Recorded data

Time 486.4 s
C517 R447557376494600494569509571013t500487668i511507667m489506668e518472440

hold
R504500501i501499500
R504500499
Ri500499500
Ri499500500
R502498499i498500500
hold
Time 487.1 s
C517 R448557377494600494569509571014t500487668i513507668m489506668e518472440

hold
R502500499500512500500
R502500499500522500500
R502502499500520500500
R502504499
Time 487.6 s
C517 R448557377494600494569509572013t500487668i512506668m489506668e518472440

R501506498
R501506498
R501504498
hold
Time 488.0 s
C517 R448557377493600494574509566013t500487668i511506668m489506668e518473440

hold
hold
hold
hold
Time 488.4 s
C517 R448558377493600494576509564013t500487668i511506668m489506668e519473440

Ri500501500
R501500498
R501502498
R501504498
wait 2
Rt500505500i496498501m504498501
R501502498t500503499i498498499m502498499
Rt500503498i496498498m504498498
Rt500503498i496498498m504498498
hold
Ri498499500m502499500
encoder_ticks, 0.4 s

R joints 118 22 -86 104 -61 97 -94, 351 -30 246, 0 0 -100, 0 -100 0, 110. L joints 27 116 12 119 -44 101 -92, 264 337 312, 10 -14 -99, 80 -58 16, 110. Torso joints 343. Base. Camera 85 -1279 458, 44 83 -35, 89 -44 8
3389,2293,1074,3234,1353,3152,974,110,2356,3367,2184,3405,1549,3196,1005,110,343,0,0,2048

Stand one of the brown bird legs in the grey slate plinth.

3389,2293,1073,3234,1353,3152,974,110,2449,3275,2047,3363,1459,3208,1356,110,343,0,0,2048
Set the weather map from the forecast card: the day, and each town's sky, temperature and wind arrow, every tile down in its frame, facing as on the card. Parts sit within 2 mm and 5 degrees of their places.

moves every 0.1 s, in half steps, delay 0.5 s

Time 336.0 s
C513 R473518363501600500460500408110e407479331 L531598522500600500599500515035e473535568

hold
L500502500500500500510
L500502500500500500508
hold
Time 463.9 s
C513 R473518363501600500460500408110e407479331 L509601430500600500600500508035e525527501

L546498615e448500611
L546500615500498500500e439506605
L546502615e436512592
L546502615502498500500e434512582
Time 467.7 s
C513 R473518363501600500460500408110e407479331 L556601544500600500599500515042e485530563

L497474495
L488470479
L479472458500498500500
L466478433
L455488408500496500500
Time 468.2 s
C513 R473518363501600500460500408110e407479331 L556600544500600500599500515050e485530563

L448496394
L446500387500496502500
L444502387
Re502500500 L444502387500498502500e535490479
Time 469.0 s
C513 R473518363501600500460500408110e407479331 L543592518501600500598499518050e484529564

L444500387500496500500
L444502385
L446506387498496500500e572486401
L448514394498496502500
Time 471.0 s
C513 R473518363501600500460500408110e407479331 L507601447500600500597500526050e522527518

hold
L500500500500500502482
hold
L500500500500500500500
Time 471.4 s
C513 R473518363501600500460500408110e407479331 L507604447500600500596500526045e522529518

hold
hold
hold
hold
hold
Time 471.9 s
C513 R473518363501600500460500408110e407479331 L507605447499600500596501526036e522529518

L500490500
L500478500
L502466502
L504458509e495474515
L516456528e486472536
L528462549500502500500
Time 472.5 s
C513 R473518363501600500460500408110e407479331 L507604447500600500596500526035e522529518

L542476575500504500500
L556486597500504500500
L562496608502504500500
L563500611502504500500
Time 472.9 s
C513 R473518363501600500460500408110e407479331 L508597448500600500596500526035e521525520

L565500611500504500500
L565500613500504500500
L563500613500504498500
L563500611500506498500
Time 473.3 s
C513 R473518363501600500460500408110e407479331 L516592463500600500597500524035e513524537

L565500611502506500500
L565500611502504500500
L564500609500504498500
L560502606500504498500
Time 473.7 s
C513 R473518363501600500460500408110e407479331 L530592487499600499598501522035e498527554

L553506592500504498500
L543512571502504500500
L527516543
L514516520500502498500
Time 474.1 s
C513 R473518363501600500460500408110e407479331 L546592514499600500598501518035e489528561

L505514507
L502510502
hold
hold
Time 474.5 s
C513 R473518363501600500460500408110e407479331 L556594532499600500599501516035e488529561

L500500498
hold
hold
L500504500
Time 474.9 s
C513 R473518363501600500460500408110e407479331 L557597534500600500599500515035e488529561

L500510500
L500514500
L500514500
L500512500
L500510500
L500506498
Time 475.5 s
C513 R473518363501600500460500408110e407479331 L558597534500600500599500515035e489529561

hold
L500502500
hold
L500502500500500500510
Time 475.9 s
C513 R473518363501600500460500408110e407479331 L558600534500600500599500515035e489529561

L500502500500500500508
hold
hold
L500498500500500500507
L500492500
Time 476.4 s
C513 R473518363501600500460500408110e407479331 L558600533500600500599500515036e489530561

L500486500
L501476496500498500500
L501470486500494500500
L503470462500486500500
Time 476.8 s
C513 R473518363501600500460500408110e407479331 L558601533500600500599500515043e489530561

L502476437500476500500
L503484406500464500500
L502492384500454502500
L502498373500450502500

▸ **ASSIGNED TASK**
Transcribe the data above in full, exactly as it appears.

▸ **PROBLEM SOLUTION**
Time 486.4 s
C517 R447557376494600494569509571013t500487668i511507667m489506668e518472440

hold
R504500501i501499500
R504500499
Ri500499500
Ri499500500
R502498499i498500500
hold
Time 487.1 s
C517 R448557377494600494569509571014t500487668i513507668m489506668e518472440

hold
R502500499500512500500
R502500499500522500500
R502502499500520500500
R502504499
Time 487.6 s
C517 R448557377494600494569509572013t500487668i512506668m489506668e518472440

R501506498
R501506498
R501504498
hold
Time 488.0 s
C517 R448557377493600494574509566013t500487668i511506668m489506668e518473440

hold
hold
hold
hold
Time 488.4 s
C517 R448558377493600494576509564013t500487668i511506668m489506668e519473440

Ri500501500
R501500498
R501502498
R501504498
wait 2
Rt500505500i496498501m504498501
R501502498t500503499i498498499m502498499
Rt500503498i496498498m504498498
Rt500503498i496498498m504498498
hold
Ri498499500m502499500
encoder_ticks, 0.4 s

R joints 118 22 -86 104 -61 97 -94, 351 -30 246, 0 0 -100, 0 -100 0, 110. L joints 27 116 12 119 -44 101 -92, 264 337 312, 10 -14 -99, 80 -58 16, 110. Torso joints 343. Base. Camera 85 -1279 458, 44 83 -35, 89 -44 8
3389,2293,1074,3234,1353,3152,974,110,2356,3367,2184,3405,1549,3196,1005,110,343,0,0,2048

Stand one of the brown bird legs in the grey slate plinth.

3389,2293,1073,3234,1353,3152,974,110,2449,3275,2047,3363,1459,3208,1356,110,343,0,0,2048
Set the weather map from the forecast card: the day, and each town's sky, temperature and wind arrow, every tile down in its frame, facing as on the card. Parts sit within 2 mm and 5 degrees of their places.

moves every 0.1 s, in half steps, delay 0.5 s

Time 336.0 s
C513 R473518363501600500460500408110e407479331 L531598522500600500599500515035e473535568

hold
L500502500500500500510
L500502500500500500508
hold
Time 463.9 s
C513 R473518363501600500460500408110e407479331 L509601430500600500600500508035e525527501

L546498615e448500611
L546500615500498500500e439506605
L546502615e436512592
L546502615502498500500e434512582
Time 467.7 s
C513 R473518363501600500460500408110e407479331 L556601544500600500599500515042e485530563

L497474495
L488470479
L479472458500498500500
L466478433
L455488408500496500500
Time 468.2 s
C513 R473518363501600500460500408110e407479331 L556600544500600500599500515050e485530563

L448496394
L446500387500496502500
L444502387
Re502500500 L444502387500498502500e535490479
Time 469.0 s
C513 R473518363501600500460500408110e407479331 L543592518501600500598499518050e484529564

L444500387500496500500
L444502385
L446506387498496500500e572486401
L448514394498496502500
Time 471.0 s
C513 R473518363501600500460500408110e407479331 L507601447500600500597500526050e522527518

hold
L500500500500500502482
hold
L500500500500500500500
Time 471.4 s
C513 R473518363501600500460500408110e407479331 L507604447500600500596500526045e522529518

hold
hold
hold
hold
hold
Time 471.9 s
C513 R473518363501600500460500408110e407479331 L507605447499600500596501526036e522529518

L500490500
L500478500
L502466502
L504458509e495474515
L516456528e486472536
L528462549500502500500
Time 472.5 s
C513 R473518363501600500460500408110e407479331 L507604447500600500596500526035e522529518

L542476575500504500500
L556486597500504500500
L562496608502504500500
L563500611502504500500
Time 472.9 s
C513 R473518363501600500460500408110e407479331 L508597448500600500596500526035e521525520

L565500611500504500500
L565500613500504500500
L563500613500504498500
L563500611500506498500
Time 473.3 s
C513 R473518363501600500460500408110e407479331 L516592463500600500597500524035e513524537

L565500611502506500500
L565500611502504500500
L564500609500504498500
L560502606500504498500
Time 473.7 s
C513 R473518363501600500460500408110e407479331 L530592487499600499598501522035e498527554

L553506592500504498500
L543512571502504500500
L527516543
L514516520500502498500
Time 474.1 s
C513 R473518363501600500460500408110e407479331 L546592514499600500598501518035e489528561

L505514507
L502510502
hold
hold
Time 474.5 s
C513 R473518363501600500460500408110e407479331 L556594532499600500599501516035e488529561

L500500498
hold
hold
L500504500
Time 474.9 s
C513 R473518363501600500460500408110e407479331 L557597534500600500599500515035e488529561

L500510500
L500514500
L500514500
L500512500
L500510500
L500506498
Time 475.5 s
C513 R473518363501600500460500408110e407479331 L558597534500600500599500515035e489529561

hold
L500502500
hold
L500502500500500500510
Time 475.9 s
C513 R473518363501600500460500408110e407479331 L558600534500600500599500515035e489529561

L500502500500500500508
hold
hold
L500498500500500500507
L500492500
Time 476.4 s
C513 R473518363501600500460500408110e407479331 L558600533500600500599500515036e489530561

L500486500
L501476496500498500500
L501470486500494500500
L503470462500486500500
Time 476.8 s
C513 R473518363501600500460500408110e407479331 L558601533500600500599500515043e489530561

L502476437500476500500
L503484406500464500500
L502492384500454502500
L502498373500450502500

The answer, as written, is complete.